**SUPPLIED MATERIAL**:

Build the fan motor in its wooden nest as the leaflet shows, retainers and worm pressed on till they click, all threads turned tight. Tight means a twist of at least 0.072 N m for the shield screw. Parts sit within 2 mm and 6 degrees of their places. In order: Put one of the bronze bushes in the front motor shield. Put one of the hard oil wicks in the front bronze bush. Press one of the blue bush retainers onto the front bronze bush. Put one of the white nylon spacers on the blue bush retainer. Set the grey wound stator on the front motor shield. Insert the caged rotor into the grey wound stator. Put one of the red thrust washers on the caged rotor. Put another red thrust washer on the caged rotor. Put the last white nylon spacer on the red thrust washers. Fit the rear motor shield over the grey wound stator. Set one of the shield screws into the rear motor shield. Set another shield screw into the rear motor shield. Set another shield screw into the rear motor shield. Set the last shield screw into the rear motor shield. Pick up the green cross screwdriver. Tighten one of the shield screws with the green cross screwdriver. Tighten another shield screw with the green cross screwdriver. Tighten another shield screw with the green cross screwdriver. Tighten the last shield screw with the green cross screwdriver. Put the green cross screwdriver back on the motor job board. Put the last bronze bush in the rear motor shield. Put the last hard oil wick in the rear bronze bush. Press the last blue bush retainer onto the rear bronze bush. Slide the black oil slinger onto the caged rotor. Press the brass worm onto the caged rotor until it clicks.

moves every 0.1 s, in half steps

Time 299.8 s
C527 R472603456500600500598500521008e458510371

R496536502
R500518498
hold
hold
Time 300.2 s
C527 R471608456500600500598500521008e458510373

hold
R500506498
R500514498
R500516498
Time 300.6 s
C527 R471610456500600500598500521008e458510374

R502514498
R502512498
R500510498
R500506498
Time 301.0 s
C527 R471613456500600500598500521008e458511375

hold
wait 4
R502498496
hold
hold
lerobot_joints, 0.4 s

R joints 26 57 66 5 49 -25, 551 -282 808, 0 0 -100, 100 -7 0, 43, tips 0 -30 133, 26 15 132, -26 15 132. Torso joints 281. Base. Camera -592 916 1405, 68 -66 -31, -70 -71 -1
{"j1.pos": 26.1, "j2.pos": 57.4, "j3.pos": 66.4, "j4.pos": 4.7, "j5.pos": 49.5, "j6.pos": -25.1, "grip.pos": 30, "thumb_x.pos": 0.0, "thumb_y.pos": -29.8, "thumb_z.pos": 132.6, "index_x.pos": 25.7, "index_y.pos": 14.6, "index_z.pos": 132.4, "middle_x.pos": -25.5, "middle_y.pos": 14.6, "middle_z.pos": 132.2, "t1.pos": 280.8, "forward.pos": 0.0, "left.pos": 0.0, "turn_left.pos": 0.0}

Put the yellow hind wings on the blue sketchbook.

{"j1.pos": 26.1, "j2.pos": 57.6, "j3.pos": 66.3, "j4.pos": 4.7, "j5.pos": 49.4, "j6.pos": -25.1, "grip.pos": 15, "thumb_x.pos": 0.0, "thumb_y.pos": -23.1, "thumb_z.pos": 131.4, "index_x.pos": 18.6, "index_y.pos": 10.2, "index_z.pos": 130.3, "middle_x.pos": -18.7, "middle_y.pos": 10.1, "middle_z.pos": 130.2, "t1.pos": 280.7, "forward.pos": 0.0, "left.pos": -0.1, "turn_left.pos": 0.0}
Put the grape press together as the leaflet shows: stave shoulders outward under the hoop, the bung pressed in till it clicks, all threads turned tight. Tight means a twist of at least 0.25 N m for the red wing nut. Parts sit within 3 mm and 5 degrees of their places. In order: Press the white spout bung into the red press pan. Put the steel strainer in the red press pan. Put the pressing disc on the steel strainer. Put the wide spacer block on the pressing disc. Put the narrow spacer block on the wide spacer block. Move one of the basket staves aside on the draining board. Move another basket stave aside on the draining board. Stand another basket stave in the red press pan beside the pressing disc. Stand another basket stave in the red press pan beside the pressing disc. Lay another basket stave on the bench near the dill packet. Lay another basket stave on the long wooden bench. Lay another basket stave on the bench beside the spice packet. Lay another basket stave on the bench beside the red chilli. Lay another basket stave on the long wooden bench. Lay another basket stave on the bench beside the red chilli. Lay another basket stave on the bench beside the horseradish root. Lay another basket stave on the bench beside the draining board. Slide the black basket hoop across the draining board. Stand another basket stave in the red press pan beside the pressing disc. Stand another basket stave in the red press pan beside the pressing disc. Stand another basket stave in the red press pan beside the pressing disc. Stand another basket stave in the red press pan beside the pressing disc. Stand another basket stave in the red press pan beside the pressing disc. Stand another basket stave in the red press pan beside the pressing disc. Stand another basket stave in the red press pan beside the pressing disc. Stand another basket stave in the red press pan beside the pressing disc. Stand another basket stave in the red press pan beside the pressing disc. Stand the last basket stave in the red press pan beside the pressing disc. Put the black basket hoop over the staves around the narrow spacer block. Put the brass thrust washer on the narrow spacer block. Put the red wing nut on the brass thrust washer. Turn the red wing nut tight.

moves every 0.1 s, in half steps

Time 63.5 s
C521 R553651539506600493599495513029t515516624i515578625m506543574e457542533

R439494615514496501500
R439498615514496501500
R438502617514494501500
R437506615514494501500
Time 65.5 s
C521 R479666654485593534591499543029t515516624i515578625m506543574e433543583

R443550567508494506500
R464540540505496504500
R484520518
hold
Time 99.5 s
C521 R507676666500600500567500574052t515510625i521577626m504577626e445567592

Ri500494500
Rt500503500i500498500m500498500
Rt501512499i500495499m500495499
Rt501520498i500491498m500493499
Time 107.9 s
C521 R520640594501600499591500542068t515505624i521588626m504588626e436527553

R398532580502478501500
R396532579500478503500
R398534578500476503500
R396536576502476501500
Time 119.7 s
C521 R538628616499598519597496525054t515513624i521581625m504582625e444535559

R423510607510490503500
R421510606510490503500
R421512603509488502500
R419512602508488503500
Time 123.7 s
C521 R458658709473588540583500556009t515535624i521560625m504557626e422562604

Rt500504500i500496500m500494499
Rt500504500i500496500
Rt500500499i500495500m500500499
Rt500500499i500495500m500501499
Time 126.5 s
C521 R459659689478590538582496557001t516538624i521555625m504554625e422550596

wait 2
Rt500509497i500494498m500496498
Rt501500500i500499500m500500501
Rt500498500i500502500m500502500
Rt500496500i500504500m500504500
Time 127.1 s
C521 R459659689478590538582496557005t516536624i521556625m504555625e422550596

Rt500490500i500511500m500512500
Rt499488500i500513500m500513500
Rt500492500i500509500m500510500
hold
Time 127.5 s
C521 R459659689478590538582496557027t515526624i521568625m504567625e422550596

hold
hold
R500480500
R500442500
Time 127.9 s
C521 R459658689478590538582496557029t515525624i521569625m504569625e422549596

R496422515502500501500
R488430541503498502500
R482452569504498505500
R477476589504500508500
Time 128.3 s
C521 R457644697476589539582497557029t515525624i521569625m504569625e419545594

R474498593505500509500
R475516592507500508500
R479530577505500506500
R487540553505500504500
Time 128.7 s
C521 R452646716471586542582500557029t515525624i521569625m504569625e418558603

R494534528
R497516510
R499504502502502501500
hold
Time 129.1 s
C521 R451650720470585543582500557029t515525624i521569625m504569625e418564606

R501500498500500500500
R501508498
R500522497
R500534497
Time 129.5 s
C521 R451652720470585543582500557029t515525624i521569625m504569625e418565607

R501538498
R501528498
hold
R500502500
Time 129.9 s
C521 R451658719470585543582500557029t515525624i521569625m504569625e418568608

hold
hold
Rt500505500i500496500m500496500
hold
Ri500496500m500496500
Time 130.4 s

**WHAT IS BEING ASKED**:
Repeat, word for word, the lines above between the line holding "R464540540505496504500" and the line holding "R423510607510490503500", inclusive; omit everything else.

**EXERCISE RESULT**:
R464540540505496504500
R484520518
hold
Time 99.5 s
C521 R507676666500600500567500574052t515510625i521577626m504577626e445567592

Ri500494500
Rt500503500i500498500m500498500
Rt501512499i500495499m500495499
Rt501520498i500491498m500493499
Time 107.9 s
C521 R520640594501600499591500542068t515505624i521588626m504588626e436527553

R398532580502478501500
R396532579500478503500
R398534578500476503500
R396536576502476501500
Time 119.7 s
C521 R538628616499598519597496525054t515513624i521581625m504582625e444535559

R423510607510490503500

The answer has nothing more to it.